Limitations of the study

While our study offers valuable insights, it has several limitations. The cross-sectional design of the data restricts our ability to draw causal inferences about the relationships between variables. Longitudinal studies are necessary to better understand the temporal dynamics of these relationships and how they may evolve over time or in response to interventions. Furthermore, although our focus on teachers provides important insights for this specific population, the use of intentional sampling may limit the diversity of our sample and impact the generalizability of our findings. Additional research is required to assess how these insights apply to teachers across different cultural contexts and settings. Another limitation is not having introduced measures of perceived stress and/or burnout, assuming that the profession in general presents high levels of both variables. In this line, vulnerability measures should be also included to cover the scope of the diathesis-stress model.

Conclusions

In conclusion, this study offers a comprehensive network analysis of the risk and protective factors associated with suicidal ideation among teachers. Our findings emphasize the complex relationships between these variables and provide critical insights for developing targeted suicide prevention strategies within educational settings. By addressing both risk and protective factors, interventions can potentially reduce suicidal ideation and enhance the mental well-being of educators as, in turn, gatekeepers for suicide risk in their students.

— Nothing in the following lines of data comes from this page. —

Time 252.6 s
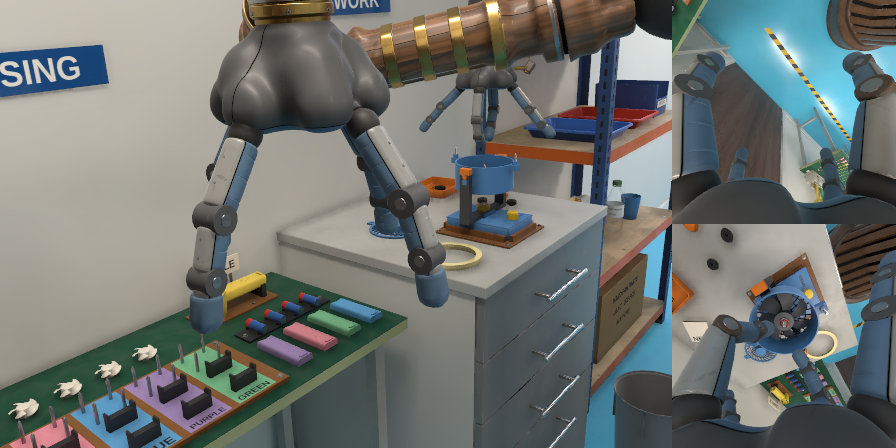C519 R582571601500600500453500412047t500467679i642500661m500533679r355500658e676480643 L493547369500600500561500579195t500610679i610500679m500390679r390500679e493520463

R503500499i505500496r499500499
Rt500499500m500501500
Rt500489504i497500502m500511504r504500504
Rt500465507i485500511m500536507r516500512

Future research should focus on developing and evaluating interventions based on these findings, as well as exploring the long-term effects such interventions may have on teacher mental health and retention in the profession. The mental health and well-being of educators are essential not only for the individuals themselves but also for the overall quality of education and student outcomes. Investing in comprehensive strategies to support teacher mental health can reduce the risk of suicidal ideation and create more positive and effective learning environments for both educators and students. As we continue to face challenges in education, including increased stress and burnout among teachers, it is imperative to prioritize the mental health of those who play such a vital role in shaping future generations.